Modelling the plasticity of wadsleyite and ringwoodite : on the motion of dislocations in the Earth's transition zone

par Sebastian Ritterbex

Thèse de doctorat en Mécanique, Énergétique et Sciences des matériaux

Sous la direction de Patrick Cordier et de Philippe Carrez.

  • Titre traduit

    Modélisation de la plasticité dans la wadsleyite et la ringwoodite : sur la dynamique des dislocations dans la zone de transition du manteau terrestre


  • Résumé

    La zone de transition est située entre 410 et 660 km de profondeur dans le manteau terrestre. Bien qu'il s'agisse d'une zone assez petite en volume du manteau terrestre, son rôle peut être important pour déterminer le mode, la vigueur et l'échelle de la convection globale, par exemple par le devenir de la subduction des plaques lithospheriques.
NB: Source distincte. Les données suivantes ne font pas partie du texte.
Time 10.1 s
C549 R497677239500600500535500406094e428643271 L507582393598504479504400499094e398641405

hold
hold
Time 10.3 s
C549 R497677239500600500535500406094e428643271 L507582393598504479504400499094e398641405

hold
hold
Cette convection résulte de la déformation plastique des minéraux, qui elle-même résulte du mouvement des défauts cristallins. Parmi ces défauts, les dislocations sont souvent considérées comme les agents les plus efficaces de la plasticité intracristalline. C'est pourquoi nous proposons d'étudier les mouvements des dislocations dans les principales phases de la zone de transition: la wadsleyite et la ringwoodite. Par une approche de modélisation numérique, nous avons déterminé la mobilité thermiquement activée du glissement des dislocations que l’on trouve dans les polymorphes haute-pression de l'olivine. A partir de l'échelle atomique, nous avons modélisé les propriétés de coeur des dislocations. La déformation plastique est formulée en rendant compte de la dépendance intrinsèque du taux de déformation sur la mobilité des dislocations. Pour mieux comprendre les mécanismes de fluage dans la wadsleyite et la ringwoodite en conditions naturelles, on a utilisé les résultats précédemment définis sur le glissement que l’on a combiné avec la mobilité des dislocations en montée. Les résultats montrent que le glissement des dislocations est inefficace par rapport au fluage par montée dans des minéraux majeurs de la zone de transition. Cela suggère l'importance potentielle du fluage par montée, ce qui rendrait la zone de transition rhéologiquement distincte du manteau supérieur.


  • Résumé

    The transition zone is the region in the Earth's mantle between 410 and 660 km depth that separates the upper from the lower mantle. In spite of its small volume, it may play a role in constraining the style, vigour and scale of global mantle convection through, for instance, the fate of subducting slabs. Mantle convection is governed by plastic flow that occurs through the motion of crystal defects. Line defects or dislocations are considered to be one of the most efficient defects contributing to intracrystalline deformation. That is why in this work, we concentrate on the motion of dislocations in relation to the major phases of the mantle transition zone: wadsleyite and ringwoodite. A theoretical mineral physics approach is used to model the thermally activated glide motion of dislocations at appropriate pressure conditions in both high-pressure polymorphs of olivine. The intrinsic properties of dislocation core structures are modelled and parametrized by atomic scale calculations to take into account the effect of pressure on atomic bonding. Plastic deformation is finally described by taking into account the instrinsic strain rate dependence on the mobility of the defects.Since plastic deformation by the motion of dislocations is associated with creep, we use the above results and a climb mobility law to address the effective creep process in wadsleyite and ringwoodite under natural conditions. We show the inefficiency of dislocation glide as a strain producing deformation mechanism and suggest the potential importance of pure climb creep in the main minerals constituting the Earth's transition zone. This would imply the mantle transition zone to be rheologically distinct from the upper mantle.